Sampling method used: This study was conducted in the Greater Accra region of
Ghana. Of the 26 banks currently operating in Ghana, 12 are local banks and 14 are foreign banks. The sample for this study was selected from among bank customers. To get a representative cross-section of the population, six main banks which have extensive branch network were selected for the survey of which a total of 60 questionnaires were distributed equally among the banks.

Trained research agents collecting the data assured the respondents of the confidentiality of their responses and their names were not solicited. Ten (10) respondents were chosen at random from each bank to complete the questionnaires then and there at the banks premises, or at their own free time at home.

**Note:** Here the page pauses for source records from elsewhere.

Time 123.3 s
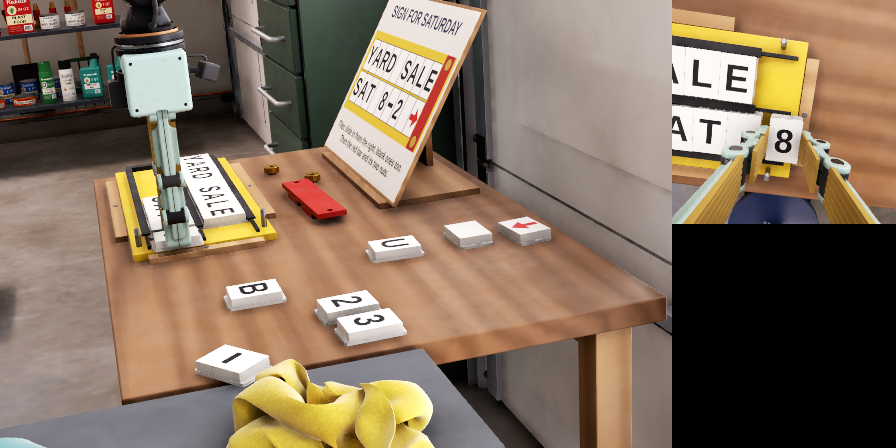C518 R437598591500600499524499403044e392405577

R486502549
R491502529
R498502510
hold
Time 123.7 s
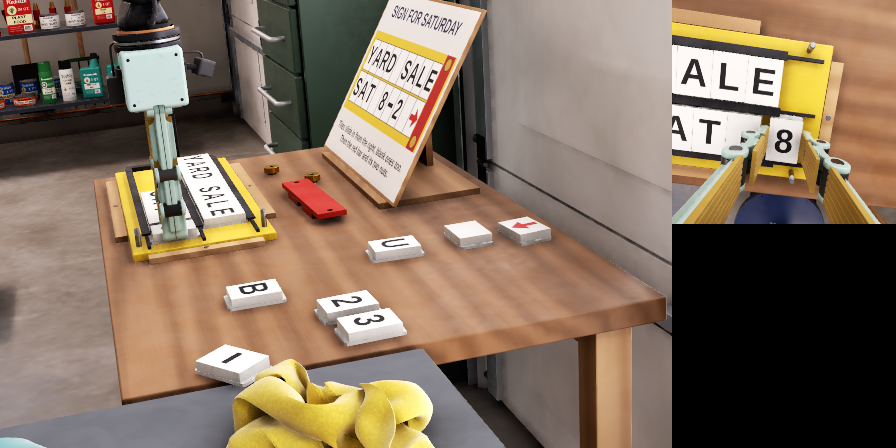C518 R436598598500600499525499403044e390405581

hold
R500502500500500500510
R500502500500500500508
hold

Within a one-month period, the questionnaires were collected from the respondents in stages from the agents appointed to administer the data collection. A total of 56 were received which accounted for 93.33% return rate. Such response rate was considered sufficient for statistical reliability and generalisability (Tabachnick and Fidell, 2001) and most satisfactory especially when compared with earlier research works on bank selection decision (Khazeh and Decker, 1992-93; Huu and Karr, 2000; Garrard and Cunningham, 2001). However, after screening only 54 were useable for analysis purposes.